VG erkennt seelische Belastung als wichtigen Grund an

Nach Überzeugung des VG stellt die seelische Belastung der Klägerin ein wichtiger Grund für die Namensänderung im Sinne des § 3 Abs. 1 NamÄndG darstelle. In der Rechtsprechung sei bereits geklärt, dass ein wichtiger Grund für eine Namensänderung dann vorliege, wenn die privaten Interessen an der Namensänderung die öffentlichen Interessen an der Namens­bei­be­haltung überwiegen. Auch eine seelische Belastung könne als wichtiger Grund für eine Namensänderung angesehen werden, wenn sie unter Berück­sich­tigung der gegebenen Umstände nach allgemeiner Verkehr­s­auf­fassung verständlich und begründet sei. Dabei müsse die seelische Belastung nicht den Grad einer behand­lungs­be­dürftigen Krankheit erreicht haben. Diese Voraussetzungen liegen nach Auffassung der Kammer im vorliegenden Fall vor. Die Eltern hätten in der mündlichen Verhandlung zahlreiche Vorfälle beschrieben, bei welchen die Klägerin aufgrund ihres Vornamens belästigt worden sei. Dabei sei nachvollziehbar, dass es aufgrund dieser Vorfälle zu einer seelischen Belastung gekommen sei, der die Klägerin aufgrund ihres jungen Alters nichts entgegensetzen könne. Insgesamt sei zu erwarten, dass die Hänseleien auch in Zukunft weiter andauern würden.

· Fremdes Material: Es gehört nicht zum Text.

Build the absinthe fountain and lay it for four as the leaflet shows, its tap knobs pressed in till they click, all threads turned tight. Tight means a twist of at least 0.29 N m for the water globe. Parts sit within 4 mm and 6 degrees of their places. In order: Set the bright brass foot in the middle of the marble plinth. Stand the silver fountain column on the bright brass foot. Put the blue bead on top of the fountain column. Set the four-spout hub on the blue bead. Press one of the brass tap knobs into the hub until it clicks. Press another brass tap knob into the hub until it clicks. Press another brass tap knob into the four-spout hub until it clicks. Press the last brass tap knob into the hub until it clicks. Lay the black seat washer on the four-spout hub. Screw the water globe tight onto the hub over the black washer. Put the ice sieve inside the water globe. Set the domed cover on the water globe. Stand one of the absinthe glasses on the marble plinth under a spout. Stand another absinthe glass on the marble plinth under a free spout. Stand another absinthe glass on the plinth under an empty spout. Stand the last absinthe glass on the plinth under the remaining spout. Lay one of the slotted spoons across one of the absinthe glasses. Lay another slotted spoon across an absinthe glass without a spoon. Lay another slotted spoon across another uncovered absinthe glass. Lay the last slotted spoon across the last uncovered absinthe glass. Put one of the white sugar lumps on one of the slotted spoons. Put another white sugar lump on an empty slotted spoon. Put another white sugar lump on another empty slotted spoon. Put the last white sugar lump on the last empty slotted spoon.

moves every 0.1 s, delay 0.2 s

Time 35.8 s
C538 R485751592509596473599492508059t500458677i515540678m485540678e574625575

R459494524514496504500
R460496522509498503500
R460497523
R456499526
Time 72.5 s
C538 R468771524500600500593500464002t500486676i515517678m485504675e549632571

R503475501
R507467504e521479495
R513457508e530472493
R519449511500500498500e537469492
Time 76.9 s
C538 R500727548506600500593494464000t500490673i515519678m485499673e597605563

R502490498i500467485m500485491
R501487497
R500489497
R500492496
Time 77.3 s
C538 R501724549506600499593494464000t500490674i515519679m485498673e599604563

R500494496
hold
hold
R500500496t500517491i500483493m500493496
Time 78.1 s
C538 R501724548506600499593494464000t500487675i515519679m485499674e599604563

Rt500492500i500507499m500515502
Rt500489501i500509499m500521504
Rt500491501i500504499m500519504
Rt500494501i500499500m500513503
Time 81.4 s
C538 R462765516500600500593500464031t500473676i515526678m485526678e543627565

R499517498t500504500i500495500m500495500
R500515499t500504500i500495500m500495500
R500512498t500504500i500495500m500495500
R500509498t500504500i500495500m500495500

Name in besonders herausragenden Maße missbrauchs­ge­eignet

Die Bekanntheit des Sprachas­sis­tenten und die Tatsache, dass es sich bei dem Namen des Sprachas­sis­tenten nicht nur um eine reine Produkt­be­zeichnung handele, sondern um das "Schlüsselwort" zur Nutzung des Geräts, führten dazu, dass der Name des Sprachas­sis­tenten in einem besonders herausragenden Maße missbrauchs­ge­eignet sei. Hier gehe es um ein Gerät, dem durch die Voranstellung des Produktnamens Befehle erteilt werden würden. Der Name sei nicht bloß dazu geeignet, einen Wortwitz zu bilden, sondern lade vielmehr dazu ein, beleidigende und erniedrigende Befehle an Personen mit dem gleichen Namen zu erteilen. Da der Familienname im weitergehenden Umfang als Unterscheidungs- und Zuord­nungs­merkmal diene als der Vorname, komme den öffentlichen Interessen bei der Änderung des Vornamens im Vergleich zu der Änderung eines Familiennamens ein geringeres Gewicht zu. Die Klägerin habe im Vorschulalter bisher nicht erheblich am Rechtsverkehr teilgenommen. Außerdem bleibe durch die Hinzufügung lediglich eines zweiten Vornamens ein gewisser "Widerer­ken­nungswert" beim Namen der Klägerin erhalten. Gegen die Entscheidung kann die Beklagte innerhalb eines Monats nach Zustellung beim Nds. Oberver­wal­tungs­gericht in Lüneburg einen Antrag auf Zulassung der Berufung stellen.